Caroline Katsiroubas, director of marketing and community relations at Freight Farms (left), Jon Friedman COO and co-founder of Freight Farms (right)

“Let’s take lettuce,” says Jon Friedman, chief operating officer and co-founder of Freight Farms. “You think about islands being this tropical place where everything grows. In reality it’s volcanic in those areas. Things like fruits can grow really well there, [but] leafy things like lettuce require cooler settings.”

While paradise might have sandy beaches and warm nights, it doesn’t have much spinach or a green salad. This is the problem Freight Farms would like to solve.

The South Boston-based company builds hydroponic farms, artificial environments that can grow vegetables ranging from lettuce and carrots to herbs or even flowers. True to its name, Freight Farms builds its farms out of repurposed shipping containers, turning the same metal boxes that move car parts and t-shirts into two-acre fields powered by fertilizer, LEDs, and artificial intelligence.
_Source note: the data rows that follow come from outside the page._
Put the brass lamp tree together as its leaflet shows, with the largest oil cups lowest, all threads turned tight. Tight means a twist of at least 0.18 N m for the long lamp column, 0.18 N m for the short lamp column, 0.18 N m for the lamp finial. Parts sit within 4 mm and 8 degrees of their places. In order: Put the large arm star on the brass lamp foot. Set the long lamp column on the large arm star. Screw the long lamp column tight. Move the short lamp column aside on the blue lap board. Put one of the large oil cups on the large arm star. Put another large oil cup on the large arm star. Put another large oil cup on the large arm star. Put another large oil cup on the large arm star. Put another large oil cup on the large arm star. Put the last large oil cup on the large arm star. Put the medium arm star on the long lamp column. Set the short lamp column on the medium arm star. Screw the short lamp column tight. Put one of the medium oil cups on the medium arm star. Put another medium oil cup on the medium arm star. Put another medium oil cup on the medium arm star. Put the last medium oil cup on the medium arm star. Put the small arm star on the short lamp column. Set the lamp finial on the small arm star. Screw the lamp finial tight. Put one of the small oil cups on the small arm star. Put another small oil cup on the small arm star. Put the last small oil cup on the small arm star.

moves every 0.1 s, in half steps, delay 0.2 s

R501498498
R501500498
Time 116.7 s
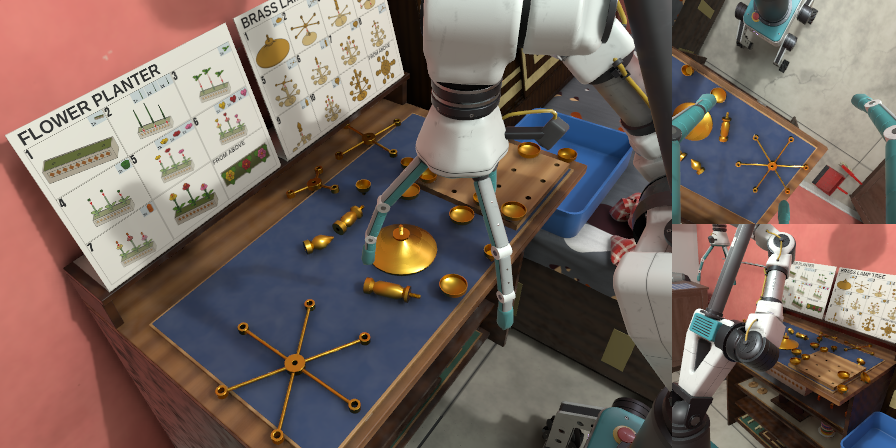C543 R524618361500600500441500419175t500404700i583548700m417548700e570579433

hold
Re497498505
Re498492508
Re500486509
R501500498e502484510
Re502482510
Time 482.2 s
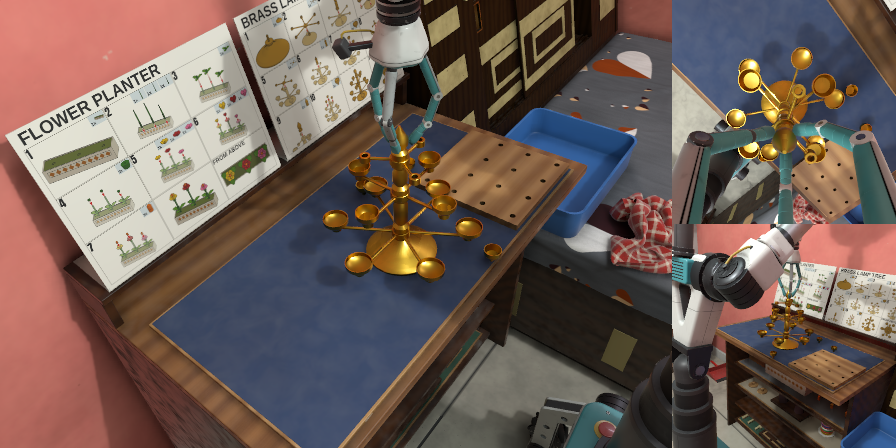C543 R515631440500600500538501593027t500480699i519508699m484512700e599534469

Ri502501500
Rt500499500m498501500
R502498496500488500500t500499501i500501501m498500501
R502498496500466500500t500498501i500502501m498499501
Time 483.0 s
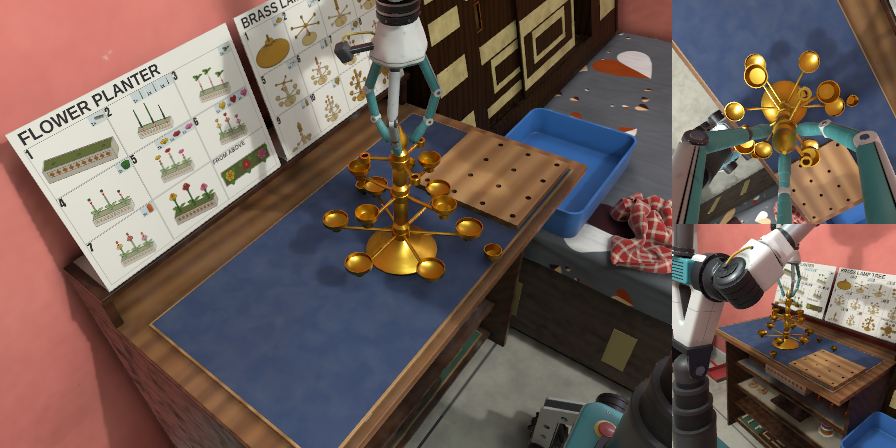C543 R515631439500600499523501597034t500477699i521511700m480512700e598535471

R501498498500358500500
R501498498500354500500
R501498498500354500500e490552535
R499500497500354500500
A Freight Farm can work anywhere. It allows a local approach to food production, in contrast to most modern food sources, which depend on elaborate shipping networks to move food from sprawling, centralized farmlands to the communities that need it. That system works, but the food becomes less fresh and more expensive the longer it travels. In a town like Boston, this means that many neighborhoods get priced out of fresh fruits and vegetables almost entirely and have to make do with the kind of frozen, bulk-packaged products that farmers can move efficiently.

Freight Farms is empowering individuals and organizations with the physical and digital solutions needed to supply their communities with fresh produce year-round, in all climate conditions

“Only some types of food can last thousands of miles on the back of a truck… [But] when you’re talking about access, local food shouldn’t be something that’s looked at as a luxury,” says Caroline Katsiroubas, director of marketing and community relations at Freight Farms. “Yet it’s often priced out of the reach of certain communities.”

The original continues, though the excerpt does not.